Все опять заржали. Ксения капризным голосом вспомнила про Памелу Андерсон с ее имплантантами, режиссер тут же возразил, что у звезды Голливуда давно опять все вынули, а Грелкин ловко подытожил:
– Наши русские красавицы всегда впереди планеты всей!
– Тане досталась самая трудная роль, – произнесла изнеженным голосом Ксения. – У нее был очень сложный грим, определенные проблемы с костюмом... Да, Танюша права – женщину из низов гораздо сложнее
– Танечка, а что в вашей роли показалось вам самым трудным?
– Да, в общем-то, ничего... Как режиссер сказал, так я и сыграла.

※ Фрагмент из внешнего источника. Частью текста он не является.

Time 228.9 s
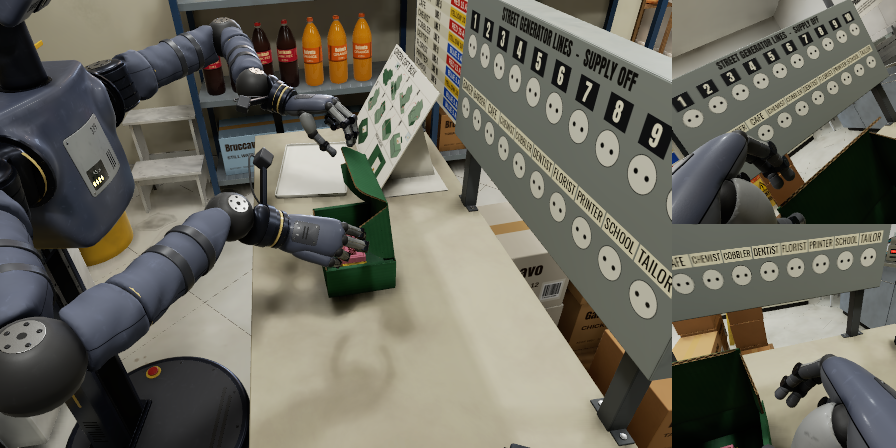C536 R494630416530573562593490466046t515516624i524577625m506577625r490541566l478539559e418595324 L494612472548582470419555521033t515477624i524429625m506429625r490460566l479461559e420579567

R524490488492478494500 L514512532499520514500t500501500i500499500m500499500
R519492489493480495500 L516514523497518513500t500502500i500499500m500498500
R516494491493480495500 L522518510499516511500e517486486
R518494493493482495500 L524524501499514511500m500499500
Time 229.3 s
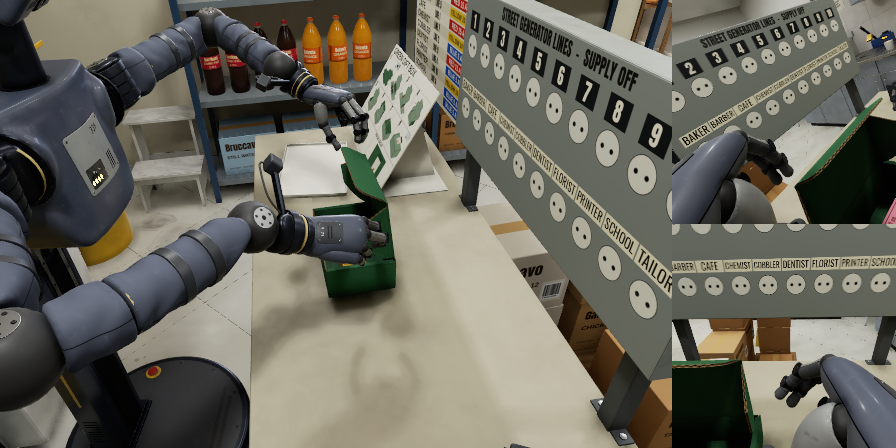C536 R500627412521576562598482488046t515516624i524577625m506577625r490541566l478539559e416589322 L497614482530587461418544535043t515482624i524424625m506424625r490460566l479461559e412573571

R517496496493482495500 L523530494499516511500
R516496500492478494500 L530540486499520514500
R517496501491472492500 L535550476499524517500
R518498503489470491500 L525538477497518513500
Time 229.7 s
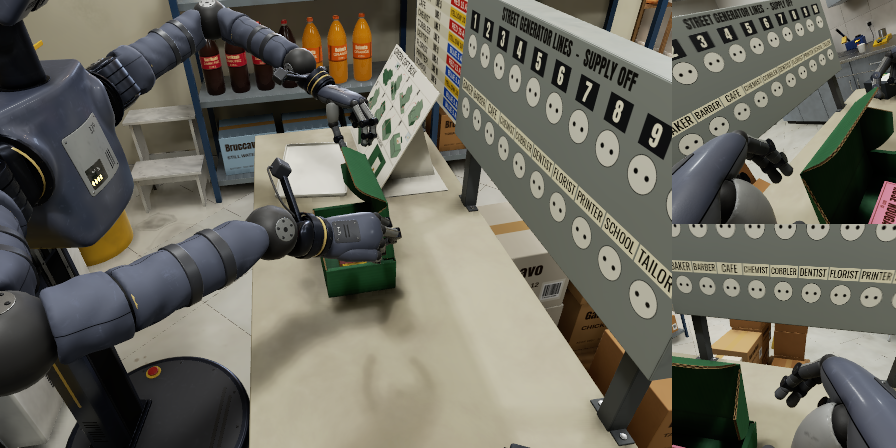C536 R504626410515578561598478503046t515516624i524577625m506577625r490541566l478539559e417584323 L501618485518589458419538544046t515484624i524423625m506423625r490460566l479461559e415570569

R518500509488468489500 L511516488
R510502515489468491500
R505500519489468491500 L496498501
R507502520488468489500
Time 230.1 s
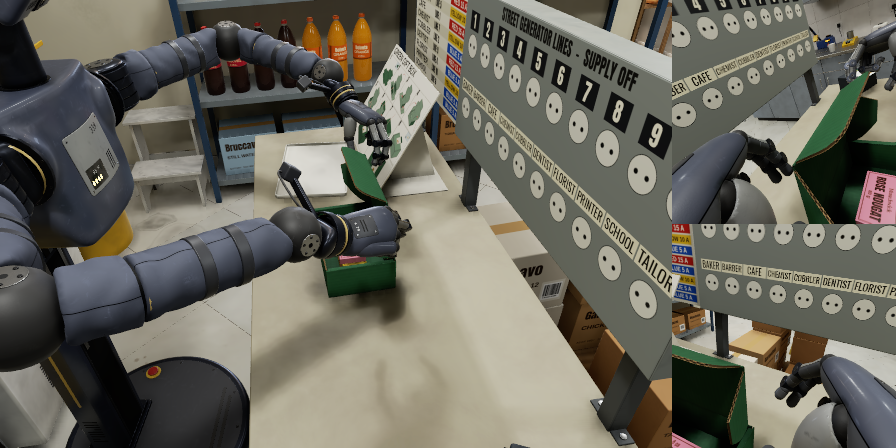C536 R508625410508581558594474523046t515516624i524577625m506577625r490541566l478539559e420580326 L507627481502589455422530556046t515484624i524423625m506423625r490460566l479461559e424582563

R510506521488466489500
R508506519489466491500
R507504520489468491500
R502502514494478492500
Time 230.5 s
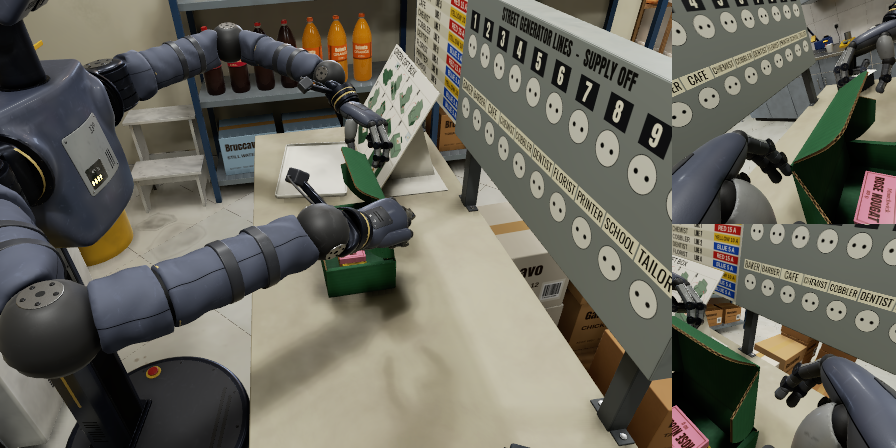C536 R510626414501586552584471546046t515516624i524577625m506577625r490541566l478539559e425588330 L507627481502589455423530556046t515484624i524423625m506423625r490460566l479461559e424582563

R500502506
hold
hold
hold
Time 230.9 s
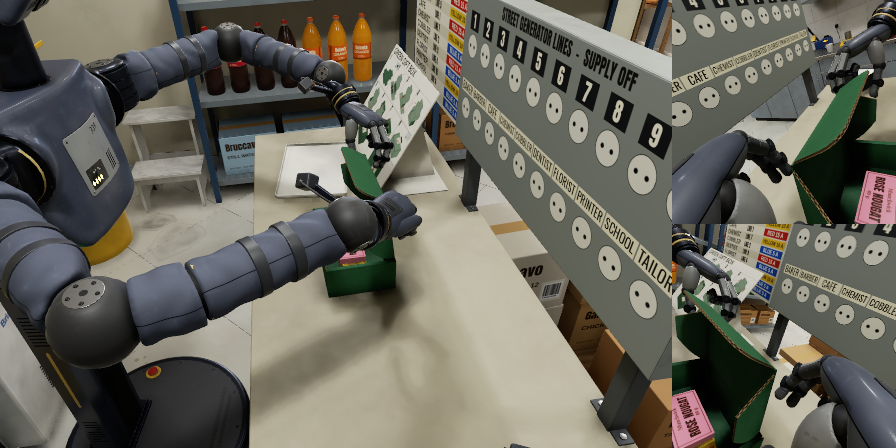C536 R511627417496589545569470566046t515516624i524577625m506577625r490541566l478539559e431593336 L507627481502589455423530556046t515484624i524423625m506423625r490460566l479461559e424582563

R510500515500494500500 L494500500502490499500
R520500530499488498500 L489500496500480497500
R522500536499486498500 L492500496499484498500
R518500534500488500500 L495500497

Режиссер внезапно вдохновился, хлопнул Грелкина по плечу:
– Костя, игры как таковой сейчас уже нет! Зрителю страшно приелся актер с его амплуа, с его точно выверенным характером... Все это проблемы театра, а кино решает совершенно иные вещи. Игры как лицедейства не должно быть видно – слова и поступки персонажа естественны, он не рвет на себе волосы и не плачет глицериновыми слезами, его поведение – это поведение человека из толпы. Отсутствие всякой системы Станиславского и иже с ней!

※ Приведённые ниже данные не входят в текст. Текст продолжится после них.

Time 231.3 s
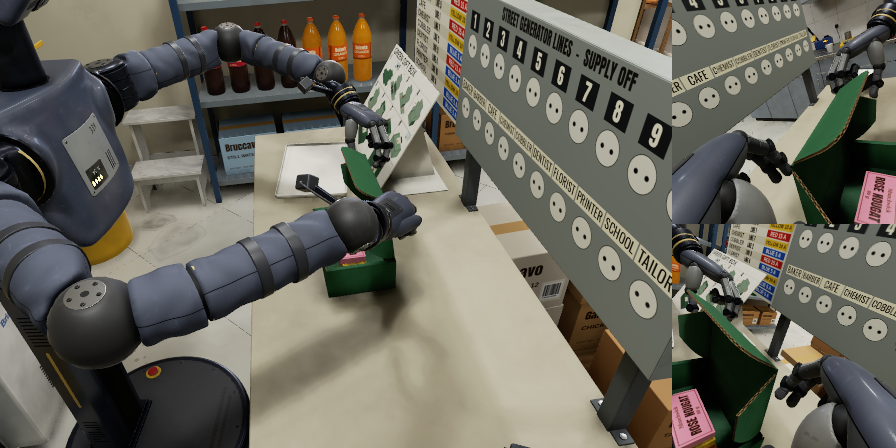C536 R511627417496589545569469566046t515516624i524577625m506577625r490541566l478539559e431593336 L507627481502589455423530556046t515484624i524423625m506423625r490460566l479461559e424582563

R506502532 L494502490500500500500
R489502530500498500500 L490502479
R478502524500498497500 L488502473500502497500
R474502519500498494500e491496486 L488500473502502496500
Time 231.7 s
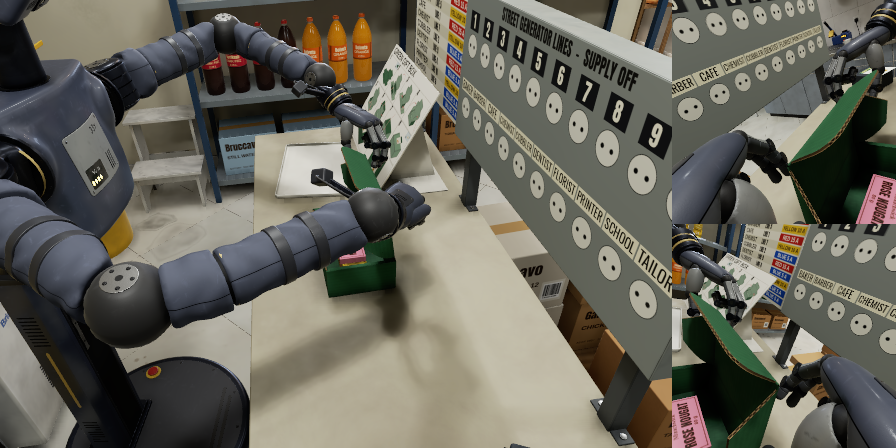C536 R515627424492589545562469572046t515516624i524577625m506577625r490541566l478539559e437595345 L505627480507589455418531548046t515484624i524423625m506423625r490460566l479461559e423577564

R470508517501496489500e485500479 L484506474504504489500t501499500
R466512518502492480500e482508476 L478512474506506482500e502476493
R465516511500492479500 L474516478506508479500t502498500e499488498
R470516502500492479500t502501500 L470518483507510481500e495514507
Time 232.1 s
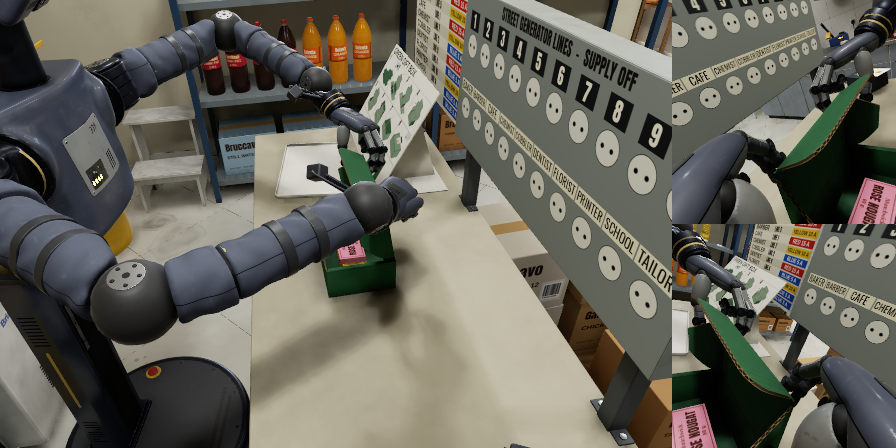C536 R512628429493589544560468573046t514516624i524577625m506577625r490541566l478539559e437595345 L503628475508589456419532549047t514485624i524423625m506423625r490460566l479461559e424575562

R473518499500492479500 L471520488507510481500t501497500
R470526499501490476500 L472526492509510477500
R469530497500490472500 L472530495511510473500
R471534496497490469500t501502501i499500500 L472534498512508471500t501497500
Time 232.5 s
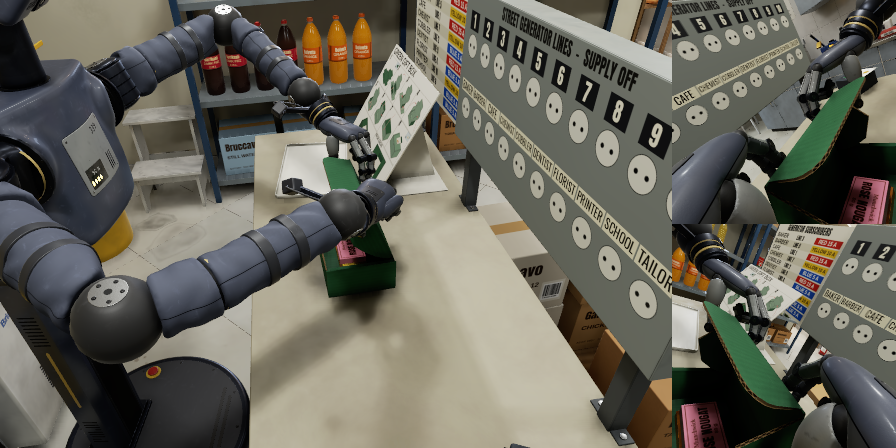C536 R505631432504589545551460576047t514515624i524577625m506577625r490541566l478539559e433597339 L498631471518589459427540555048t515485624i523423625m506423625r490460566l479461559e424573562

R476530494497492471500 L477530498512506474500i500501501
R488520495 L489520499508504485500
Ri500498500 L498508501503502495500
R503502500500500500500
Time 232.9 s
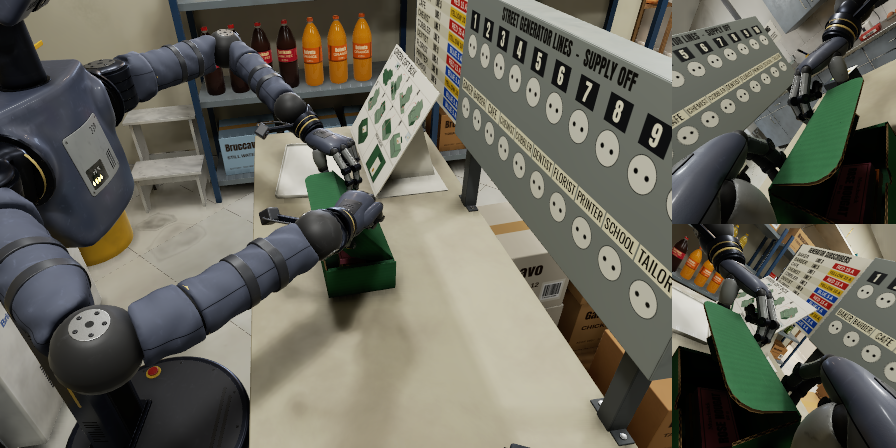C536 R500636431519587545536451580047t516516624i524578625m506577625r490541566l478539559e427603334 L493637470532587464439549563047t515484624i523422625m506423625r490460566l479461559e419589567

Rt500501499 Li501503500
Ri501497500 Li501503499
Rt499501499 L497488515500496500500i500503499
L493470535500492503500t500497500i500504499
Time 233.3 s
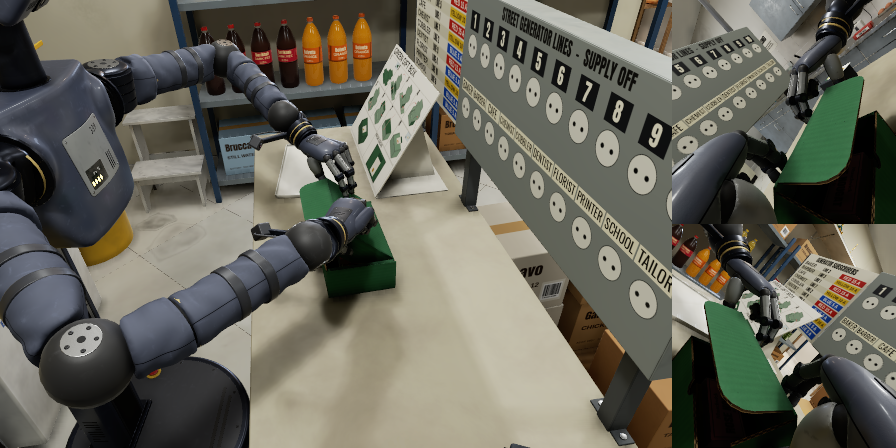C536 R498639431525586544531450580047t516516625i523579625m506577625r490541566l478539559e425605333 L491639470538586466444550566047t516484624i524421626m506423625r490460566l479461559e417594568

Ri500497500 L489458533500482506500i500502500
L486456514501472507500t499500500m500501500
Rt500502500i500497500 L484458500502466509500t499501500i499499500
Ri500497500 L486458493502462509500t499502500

– Вы что же, отрицаете актерскую школу? – нарочито сурово нахмурился Грелкин.
– Боже упаси! – всплеснул руками режиссер. – Мы говорим совсем о другом – о зрительском восприятии, а школа... школа обязательно должна быть! Другое дело, что наша Фрося... пардон, Танечка, оказалась настоящим самородком. Профессиональное образование ее не испортило.
– Искусство прошлого безнадежно устарело, – глядя куда-то вдаль, за шеренгу осветительных приборов, задумчиво произнесла Ксения. – Недаром же Шекспир сказал: жизнь – театр, люди – актеры. Кино уже сейчас снимается скрытой камерой, среди обычных людей, о самых банальных жизненных ситуациях. Все эти новомодные ток-шоу...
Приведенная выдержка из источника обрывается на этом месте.